I have a question that the Minister did not give a clear answer to, and I hope he will do so when he sums up. On the road fund that is being proposed as a result of the money that is collected, given that infrastructure developments are devolved issues in Northern Ireland, Scotland and Wales, it will be important to know how exactly that fund will be allocated. Will there be separate accounting for the tax that is collected in each of the areas? Will it be done on the basis of Barnett consequentials or will some other regime be put in place? It is important that we know that, because if this is to be one of the ways in which infrastructure developments are to be financed in future, there needs to be certainty for devolved Administrations as to what money is likely to be coming their way and how it will be calculated.
I want to make a brief contribution on new clause 3. The Minister, elegantly as he does, fobbed us off by saying, “We’re having a consultation and so on, but meanwhile we’ll press on regardless.” However, there is still a major issue regarding a potential tax loophole that has not been closed.
I accept that fund managers are remunerated on two different and distinct levels: they are paid for the work they do as investment managers and also receive a reward for hazarding their own capital. I also accept that there is a gain in having fund managers hazard some of their own capital, perhaps more so than they do at the moment. Unfortunately, though, if we charge very different marginal rates on the income component and on the hazarding their own money component, we will create the capacity for a loophole in paying the lower tax on the capital gain and less on the income.

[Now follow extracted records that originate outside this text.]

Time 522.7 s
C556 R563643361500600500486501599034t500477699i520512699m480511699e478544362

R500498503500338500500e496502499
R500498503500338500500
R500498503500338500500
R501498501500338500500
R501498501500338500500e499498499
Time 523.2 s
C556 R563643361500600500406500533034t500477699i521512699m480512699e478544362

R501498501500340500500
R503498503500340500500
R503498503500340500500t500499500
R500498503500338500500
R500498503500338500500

It does not matter what short-term changes the Minister makes to try to prevent existing ways in which hedge funds allow the personal investment component of the investment to be organised, because people will just think up new ones. We have to close the loophole at source. The obvious way to do that would be to go back to a previous situation in which income tax and capital gains tax were charged at the same marginal rate.

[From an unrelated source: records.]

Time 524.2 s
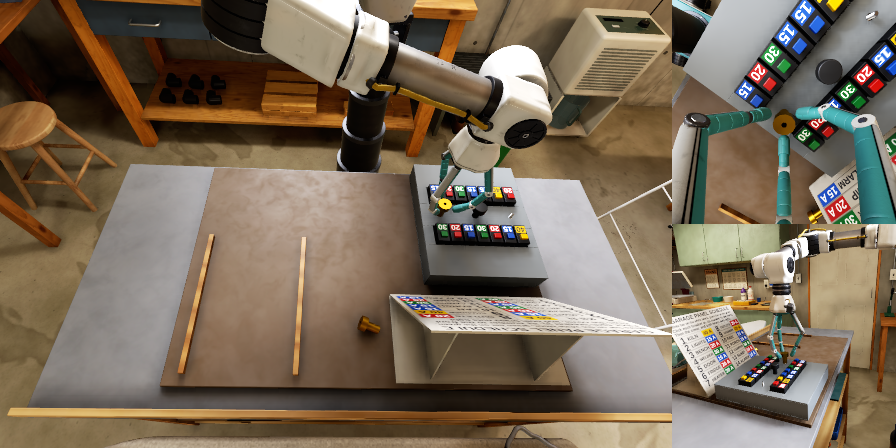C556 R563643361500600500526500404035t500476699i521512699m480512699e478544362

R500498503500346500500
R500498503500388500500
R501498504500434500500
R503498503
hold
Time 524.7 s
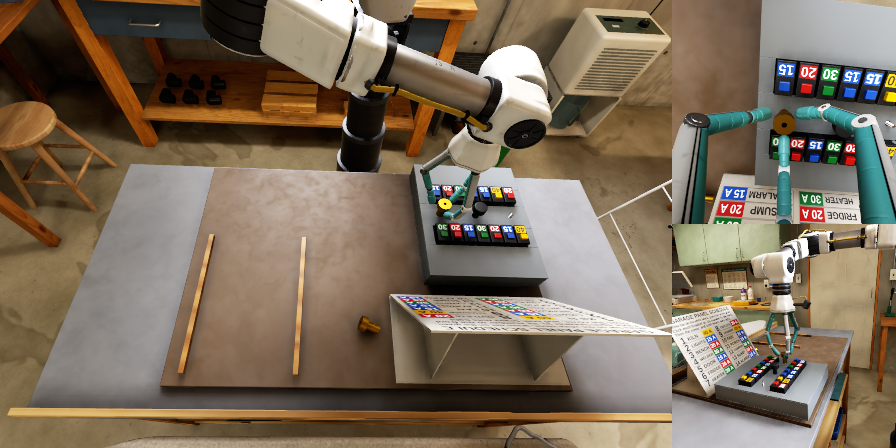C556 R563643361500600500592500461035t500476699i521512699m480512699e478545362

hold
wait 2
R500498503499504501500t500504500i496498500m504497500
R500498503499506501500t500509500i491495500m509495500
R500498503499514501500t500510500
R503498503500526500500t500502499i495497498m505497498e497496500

Unfortunately, for the past several decades we have proceeded down a road of constantly cutting taxes on capital. I think there was a case in the 1990s for cutting marginal rates of tax on capital, because it was a difficult economic period and we had to encourage investment, but the Government have transformed that into an ideological demand that we always go on cutting taxes. Indeed, one of the core philosophies of the Finance Bill is to cut corporation tax even more, despite the fact that, on both a UK and a global level, we have pyramided up corporate surpluses, which are not being used. The current problem is not to find more loose capital, but to find fiscal incentives to make the owners of capital invest it.
The inherent philosophical problem with which the Government present us in the Bill is the imbalance created when marginal rates of taxation on capital are pushed lower and lower while significant taxes on labour are not reduced effectively and significantly. Our new clause 3 is specifically designed to force the Government to respond to the philosophical principle that the loophole should not be created in the first place. I do not think that the Minister has answered that effectively, which is why we will press new clause 3 to a vote.